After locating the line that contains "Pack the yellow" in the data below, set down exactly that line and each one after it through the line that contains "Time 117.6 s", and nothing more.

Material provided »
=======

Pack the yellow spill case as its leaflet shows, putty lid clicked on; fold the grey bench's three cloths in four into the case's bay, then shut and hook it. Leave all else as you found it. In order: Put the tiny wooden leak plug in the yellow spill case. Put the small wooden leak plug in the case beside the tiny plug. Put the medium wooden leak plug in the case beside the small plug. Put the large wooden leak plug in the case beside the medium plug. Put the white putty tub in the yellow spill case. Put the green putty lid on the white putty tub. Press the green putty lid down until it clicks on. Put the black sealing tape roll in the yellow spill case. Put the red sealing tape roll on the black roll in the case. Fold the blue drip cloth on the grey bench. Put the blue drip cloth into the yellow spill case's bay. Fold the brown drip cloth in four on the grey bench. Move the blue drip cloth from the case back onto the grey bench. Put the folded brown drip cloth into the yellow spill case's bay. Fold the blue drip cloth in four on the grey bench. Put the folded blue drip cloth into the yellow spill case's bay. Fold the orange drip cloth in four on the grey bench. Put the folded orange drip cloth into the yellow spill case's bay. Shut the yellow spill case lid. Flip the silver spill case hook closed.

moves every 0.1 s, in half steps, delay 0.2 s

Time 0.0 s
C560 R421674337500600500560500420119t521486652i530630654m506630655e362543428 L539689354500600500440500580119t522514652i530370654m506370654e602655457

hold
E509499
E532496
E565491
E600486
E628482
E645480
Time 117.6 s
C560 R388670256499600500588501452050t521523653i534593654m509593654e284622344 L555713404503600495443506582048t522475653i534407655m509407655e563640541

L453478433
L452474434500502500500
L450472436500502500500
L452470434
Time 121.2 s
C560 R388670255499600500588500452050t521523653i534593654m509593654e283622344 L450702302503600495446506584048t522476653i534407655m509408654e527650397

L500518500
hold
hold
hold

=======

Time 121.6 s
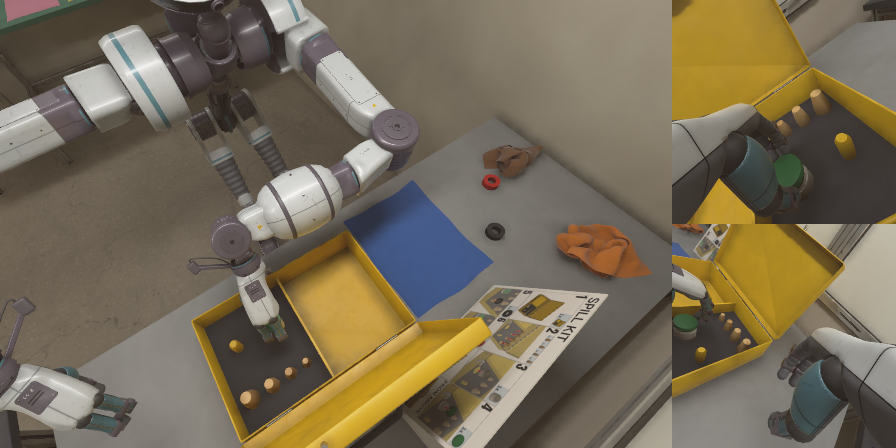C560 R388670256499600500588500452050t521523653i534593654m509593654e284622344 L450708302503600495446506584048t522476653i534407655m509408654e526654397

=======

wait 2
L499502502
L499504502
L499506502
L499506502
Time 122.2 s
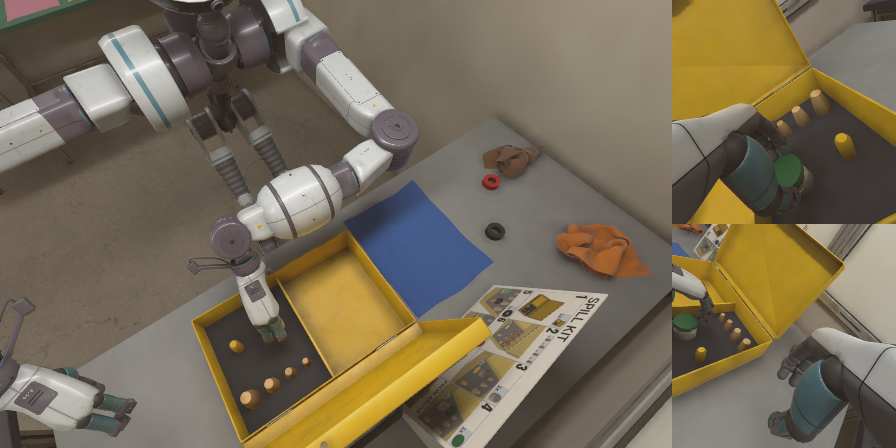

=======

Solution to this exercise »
Pack the yellow spill case as its leaflet shows, putty lid clicked on; fold the grey bench's three cloths in four into the case's bay, then shut and hook it. Leave all else as you found it. In order: Put the tiny wooden leak plug in the yellow spill case. Put the small wooden leak plug in the case beside the tiny plug. Put the medium wooden leak plug in the case beside the small plug. Put the large wooden leak plug in the case beside the medium plug. Put the white putty tub in the yellow spill case. Put the green putty lid on the white putty tub. Press the green putty lid down until it clicks on. Put the black sealing tape roll in the yellow spill case. Put the red sealing tape roll on the black roll in the case. Fold the blue drip cloth on the grey bench. Put the blue drip cloth into the yellow spill case's bay. Fold the brown drip cloth in four on the grey bench. Move the blue drip cloth from the case back onto the grey bench. Put the folded brown drip cloth into the yellow spill case's bay. Fold the blue drip cloth in four on the grey bench. Put the folded blue drip cloth into the yellow spill case's bay. Fold the orange drip cloth in four on the grey bench. Put the folded orange drip cloth into the yellow spill case's bay. Shut the yellow spill case lid. Flip the silver spill case hook closed.

moves every 0.1 s, in half steps, delay 0.2 s

Time 0.0 s
C560 R421674337500600500560500420119t521486652i530630654m506630655e362543428 L539689354500600500440500580119t522514652i530370654m506370654e602655457

hold
E509499
E532496
E565491
E600486
E628482
E645480
Time 117.6 s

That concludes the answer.